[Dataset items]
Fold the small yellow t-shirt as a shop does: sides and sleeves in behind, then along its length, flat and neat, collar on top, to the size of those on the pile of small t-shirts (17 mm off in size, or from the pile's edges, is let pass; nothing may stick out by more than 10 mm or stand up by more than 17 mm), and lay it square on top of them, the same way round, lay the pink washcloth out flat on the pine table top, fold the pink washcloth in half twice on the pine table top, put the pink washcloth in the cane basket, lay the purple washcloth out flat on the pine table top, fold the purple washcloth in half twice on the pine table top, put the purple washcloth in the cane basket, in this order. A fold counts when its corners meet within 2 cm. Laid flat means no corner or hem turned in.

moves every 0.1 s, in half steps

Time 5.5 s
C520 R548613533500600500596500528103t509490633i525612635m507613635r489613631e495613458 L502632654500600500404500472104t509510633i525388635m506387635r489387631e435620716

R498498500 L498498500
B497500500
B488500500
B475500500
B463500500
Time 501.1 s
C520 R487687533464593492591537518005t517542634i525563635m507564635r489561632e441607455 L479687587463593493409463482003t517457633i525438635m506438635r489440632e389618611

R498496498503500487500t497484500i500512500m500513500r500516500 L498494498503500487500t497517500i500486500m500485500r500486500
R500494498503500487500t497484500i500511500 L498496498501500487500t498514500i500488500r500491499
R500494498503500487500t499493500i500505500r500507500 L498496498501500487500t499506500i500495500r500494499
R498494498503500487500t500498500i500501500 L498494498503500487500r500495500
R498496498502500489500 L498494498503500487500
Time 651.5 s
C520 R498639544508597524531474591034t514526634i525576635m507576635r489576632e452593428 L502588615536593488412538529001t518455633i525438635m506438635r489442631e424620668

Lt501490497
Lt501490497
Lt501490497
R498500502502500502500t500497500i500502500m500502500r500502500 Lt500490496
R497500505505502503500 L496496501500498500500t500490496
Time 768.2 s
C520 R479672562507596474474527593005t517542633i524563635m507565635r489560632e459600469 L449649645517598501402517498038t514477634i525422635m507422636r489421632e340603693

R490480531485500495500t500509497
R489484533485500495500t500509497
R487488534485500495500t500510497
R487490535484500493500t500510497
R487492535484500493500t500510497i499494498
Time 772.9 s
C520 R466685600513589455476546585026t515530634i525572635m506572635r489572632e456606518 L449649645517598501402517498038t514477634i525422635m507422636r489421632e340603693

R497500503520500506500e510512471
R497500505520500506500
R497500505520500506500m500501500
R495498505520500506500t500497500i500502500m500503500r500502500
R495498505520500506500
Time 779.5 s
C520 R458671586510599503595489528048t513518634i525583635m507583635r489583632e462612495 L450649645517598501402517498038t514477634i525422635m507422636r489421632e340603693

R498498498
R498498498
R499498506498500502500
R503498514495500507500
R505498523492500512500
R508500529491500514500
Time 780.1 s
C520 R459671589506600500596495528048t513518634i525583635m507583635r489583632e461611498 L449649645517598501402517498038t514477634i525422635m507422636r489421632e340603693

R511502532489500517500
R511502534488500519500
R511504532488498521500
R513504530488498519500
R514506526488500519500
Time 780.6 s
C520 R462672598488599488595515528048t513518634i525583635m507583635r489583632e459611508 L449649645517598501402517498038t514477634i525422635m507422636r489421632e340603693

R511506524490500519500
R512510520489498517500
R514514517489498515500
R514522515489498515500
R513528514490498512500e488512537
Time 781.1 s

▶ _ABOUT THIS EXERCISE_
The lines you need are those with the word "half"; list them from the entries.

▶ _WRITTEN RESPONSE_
Fold the small yellow t-shirt as a shop does: sides and sleeves in behind, then along its length, flat and neat, collar on top, to the size of those on the pile of small t-shirts (17 mm off in size, or from the pile's edges, is let pass; nothing may stick out by more than 10 mm or stand up by more than 17 mm), and lay it square on top of them, the same way round, lay the pink washcloth out flat on the pine table top, fold the pink washcloth in half twice on the pine table top, put the pink washcloth in the cane basket, lay the purple washcloth out flat on the pine table top, fold the purple washcloth in half twice on the pine table top, put the purple washcloth in the cane basket, in this order. A fold counts when its corners meet within 2 cm. Laid flat means no corner or hem turned in.
moves every 0.1 s, in half steps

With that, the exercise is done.